Whereas really you are just saving some functions and not the complete final approach. And you’re planning to use those functions for the new fastai codebase. i.e. this is not meant for the end-user as is, but instead it’s a transitional phase before all these get morphed into the v1 fastai codebase and probably once in the code base all those .py’s will get nuked then.

Did I understand it correctly?

stas · August 4, 2018, 12:54am

probably run this so that the two files match (because we have more than one notebook starting with the same number, as it was coded originally):

--- a/dev_nb/notebook2script.py
+++ b/dev_nb/notebook2script.py
@@ -1,4 +1,4 @@
-import json, fire, re
+import json, fire, re, os.path

 def is_export(cell):
     if cell['cell_type'] != 'code': return False
@@ -13,7 +13,7 @@ def notebook2script(fname):
     code_cells = [c for c in cells if is_export(c)]
     module = ''
     for cell in code_cells: module += ''.join(cell['source'][1:]) + '\n\n'
-    number = fname.split('_')[0]
-    with open(f'nb_{number}.py','w') as f: f.write(module[:-2])
+    fname = os.path.splitext(fname)[0]+'.py'
+    with open(f'nb_{fname}', 'w') as f: f.write(module[:-2])

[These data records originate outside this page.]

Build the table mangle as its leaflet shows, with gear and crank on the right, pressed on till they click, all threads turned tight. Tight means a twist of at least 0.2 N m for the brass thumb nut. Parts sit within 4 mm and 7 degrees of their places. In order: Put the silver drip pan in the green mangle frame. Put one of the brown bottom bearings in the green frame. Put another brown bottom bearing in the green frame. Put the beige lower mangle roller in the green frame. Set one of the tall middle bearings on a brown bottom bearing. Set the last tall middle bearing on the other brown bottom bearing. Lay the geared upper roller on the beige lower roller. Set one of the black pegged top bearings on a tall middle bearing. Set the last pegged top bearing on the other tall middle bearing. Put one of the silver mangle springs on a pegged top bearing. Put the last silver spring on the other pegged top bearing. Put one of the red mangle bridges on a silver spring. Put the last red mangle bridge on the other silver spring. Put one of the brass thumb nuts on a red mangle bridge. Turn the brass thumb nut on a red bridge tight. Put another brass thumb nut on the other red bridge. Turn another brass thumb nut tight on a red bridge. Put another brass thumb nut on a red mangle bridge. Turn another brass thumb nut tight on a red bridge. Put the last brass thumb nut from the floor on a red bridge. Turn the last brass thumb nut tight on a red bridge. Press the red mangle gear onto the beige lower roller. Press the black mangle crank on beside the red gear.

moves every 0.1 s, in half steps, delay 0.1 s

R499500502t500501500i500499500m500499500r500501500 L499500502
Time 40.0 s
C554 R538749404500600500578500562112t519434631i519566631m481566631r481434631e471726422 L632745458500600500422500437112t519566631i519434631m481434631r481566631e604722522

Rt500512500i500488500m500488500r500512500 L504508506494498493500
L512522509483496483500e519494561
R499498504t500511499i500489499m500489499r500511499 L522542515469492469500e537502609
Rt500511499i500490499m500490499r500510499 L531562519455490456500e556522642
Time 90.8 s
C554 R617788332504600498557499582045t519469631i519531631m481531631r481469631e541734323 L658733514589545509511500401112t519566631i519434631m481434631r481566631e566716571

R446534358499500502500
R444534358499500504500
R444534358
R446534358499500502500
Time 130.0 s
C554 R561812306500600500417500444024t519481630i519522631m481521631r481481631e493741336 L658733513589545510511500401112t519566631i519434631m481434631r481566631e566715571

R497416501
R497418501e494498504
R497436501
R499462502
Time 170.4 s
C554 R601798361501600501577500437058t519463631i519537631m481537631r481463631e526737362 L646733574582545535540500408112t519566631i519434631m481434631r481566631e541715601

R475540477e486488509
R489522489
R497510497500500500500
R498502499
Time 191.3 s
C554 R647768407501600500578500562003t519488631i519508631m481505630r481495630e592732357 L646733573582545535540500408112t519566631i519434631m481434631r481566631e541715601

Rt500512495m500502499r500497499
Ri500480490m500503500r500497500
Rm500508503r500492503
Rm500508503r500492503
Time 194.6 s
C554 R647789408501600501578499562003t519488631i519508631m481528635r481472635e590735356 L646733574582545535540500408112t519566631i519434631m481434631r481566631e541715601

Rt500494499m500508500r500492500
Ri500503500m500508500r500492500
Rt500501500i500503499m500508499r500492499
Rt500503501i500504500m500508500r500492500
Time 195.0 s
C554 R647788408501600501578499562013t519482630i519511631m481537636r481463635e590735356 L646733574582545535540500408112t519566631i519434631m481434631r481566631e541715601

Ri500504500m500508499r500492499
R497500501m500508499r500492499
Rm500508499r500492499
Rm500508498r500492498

 if __name__ == '__main__': fire.Fire(notebook2script)

stas · August 4, 2018, 12:56am

remember that nb_001b.py doesn’t match its originating notebook, so probably it needs to be ported back first but of course I trust you will see the diff.

jeremy · August 4, 2018, 12:56am

Nearly right. The morphing bit is this:

Once we’ve got a good solution to a whole problem domain (like computer vision), we can combine the various modules build along the way into a well-designed set of one or more modules, which we can then add tests and docs to.

But we don’t get rid of the modules built along the way. They’re used in part 2 of the course - each one supports the next notebook (that’s why we import the previous notebook’s module at the start of each notebook).

So the idea is that students will get to experience something close to the development process of the whole library, and in so doing, understand the problems that are solved along the way (which must by definition cover all the details of every deep learning application supported by the library).